After a while, Roger began to speak in a curiously flat voice. As if everything that was happening at this moment had happened long ago in the past.
‘The card came yesterday lunchtime, after you’d gone, Angela. By the time I got home, Biddy was in quite a state, going on about sweet papers. Then she told me you’d taken all the evidence and, well, we’re not fools . . . I think I relaxed for the first time in days. Had a few whiskies, watched the telly and planned just exactly what I would do to his lordship there when I finally caught up with him.
‘I must have dozed off – slept, in fact, slept quite a long time. I must have half come round about midnight, because the weather-man was mouthing on over his troughs of low pressure, and the fire was very low, and it was bloody cold. I remember thinking that Biddy must have turned the central-heating thermostat down, and I think I called out to her to go and turn it up, but I didn’t get any reply; and I sort of dozed off a
gain. Then I heard somebody moving very softly round the room, and I thought it was Biddy seeing to things for the morning and not wanting to wake me. I think I said something to her, but again she didn’t reply. But the moving about went on. Then I thought, she’s moving very oddly, like an old woman, like an invalid. Has she hurt herself? And then I smelt that smell, really strongly for the first time, and I knew who it reminded me of – I’d been trying to remember for days, only the smell was fainter then – and I must have had a dream because I was back in Grandmother’s house with that . . . thing, and it was saying to me, “You will come back and see me when you’re rich and famous.”
‘And I felt a hand on my cheek.
‘Then I woke up, and the room was icy and my legs were all pins-and-needles so I could hardly walk. I was reeling about calling, “Biddy, Biddy, I’ve had such a horrible dream.” But she was nowhere about. I staggered to the bedroom, and there was Biddy, snoring – obviously been snoring for hours. I couldn’t even waken her.’
‘The doctor’s given me some pills,’ said Biddy. ‘They knock me out like a light. I’d gone to bed and left Roger at ten, I felt so tired.’
There was another silence.
‘I’m sorry,’ said Peter. ‘I’ll not say I didn’t mean to upset you; but nothing like this.’
‘Oh, don’t worry,’ said Roger savagely. ‘You might have thought you were using them, but actually, they were using you. To get hold of me again. You must be a sort of medium, or something.’
‘There’s a bit of it in our family – my mother’s got a bit.
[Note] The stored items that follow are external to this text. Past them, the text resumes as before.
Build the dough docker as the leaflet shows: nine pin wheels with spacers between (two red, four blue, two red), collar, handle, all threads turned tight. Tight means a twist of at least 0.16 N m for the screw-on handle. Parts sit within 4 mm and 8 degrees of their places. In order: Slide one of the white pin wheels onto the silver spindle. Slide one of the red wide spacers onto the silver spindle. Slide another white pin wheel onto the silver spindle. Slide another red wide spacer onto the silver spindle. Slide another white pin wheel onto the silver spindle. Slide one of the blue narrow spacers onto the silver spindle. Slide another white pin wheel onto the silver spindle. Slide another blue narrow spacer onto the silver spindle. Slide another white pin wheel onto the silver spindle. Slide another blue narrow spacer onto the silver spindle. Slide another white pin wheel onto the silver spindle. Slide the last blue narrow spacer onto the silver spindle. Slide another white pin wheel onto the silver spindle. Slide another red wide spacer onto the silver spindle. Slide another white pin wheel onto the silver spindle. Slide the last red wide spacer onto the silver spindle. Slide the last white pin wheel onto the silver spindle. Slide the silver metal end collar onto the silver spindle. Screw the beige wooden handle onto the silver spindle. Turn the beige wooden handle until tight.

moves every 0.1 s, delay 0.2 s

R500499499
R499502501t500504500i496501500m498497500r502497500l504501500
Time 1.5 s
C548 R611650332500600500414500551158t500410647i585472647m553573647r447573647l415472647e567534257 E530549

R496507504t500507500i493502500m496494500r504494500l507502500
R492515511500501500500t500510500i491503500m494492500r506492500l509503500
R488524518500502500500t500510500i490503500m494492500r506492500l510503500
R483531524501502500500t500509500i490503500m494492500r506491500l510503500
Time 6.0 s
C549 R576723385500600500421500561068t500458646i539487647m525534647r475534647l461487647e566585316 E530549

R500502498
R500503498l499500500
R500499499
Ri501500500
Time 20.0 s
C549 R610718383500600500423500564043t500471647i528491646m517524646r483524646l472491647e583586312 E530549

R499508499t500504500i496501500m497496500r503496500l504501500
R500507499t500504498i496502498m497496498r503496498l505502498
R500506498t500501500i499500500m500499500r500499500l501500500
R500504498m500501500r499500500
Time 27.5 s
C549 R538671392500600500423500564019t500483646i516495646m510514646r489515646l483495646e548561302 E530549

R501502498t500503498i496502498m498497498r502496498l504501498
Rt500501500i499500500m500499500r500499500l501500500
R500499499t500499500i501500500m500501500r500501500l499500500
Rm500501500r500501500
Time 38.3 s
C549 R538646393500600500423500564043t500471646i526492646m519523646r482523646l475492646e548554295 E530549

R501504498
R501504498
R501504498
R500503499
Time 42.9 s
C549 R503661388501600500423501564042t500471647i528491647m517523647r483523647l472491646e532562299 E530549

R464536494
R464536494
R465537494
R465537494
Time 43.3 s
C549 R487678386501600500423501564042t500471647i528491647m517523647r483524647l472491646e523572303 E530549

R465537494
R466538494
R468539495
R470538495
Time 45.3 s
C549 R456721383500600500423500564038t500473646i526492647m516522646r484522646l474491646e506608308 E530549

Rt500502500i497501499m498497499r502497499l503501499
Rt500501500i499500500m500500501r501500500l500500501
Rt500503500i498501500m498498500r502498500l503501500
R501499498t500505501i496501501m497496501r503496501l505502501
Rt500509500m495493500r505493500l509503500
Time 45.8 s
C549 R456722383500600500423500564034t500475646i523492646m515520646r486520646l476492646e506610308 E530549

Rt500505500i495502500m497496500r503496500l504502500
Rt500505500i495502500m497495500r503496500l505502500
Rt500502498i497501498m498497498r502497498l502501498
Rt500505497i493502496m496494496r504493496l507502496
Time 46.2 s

But–’ and he looked round as if he was speaking at the walls– ‘I don’t like being used.’ He wandered off, touring the house. They could hear him saying, from time to time:
‘I don’t like being used.’
Angela grinned at Roger and Biddy in weak apology. They grinned back at her, in weak apology. Biddy got up and pulled back the curtains fully. Light flooded into the room, and they shook themselves like dogs shaking off water after a swim.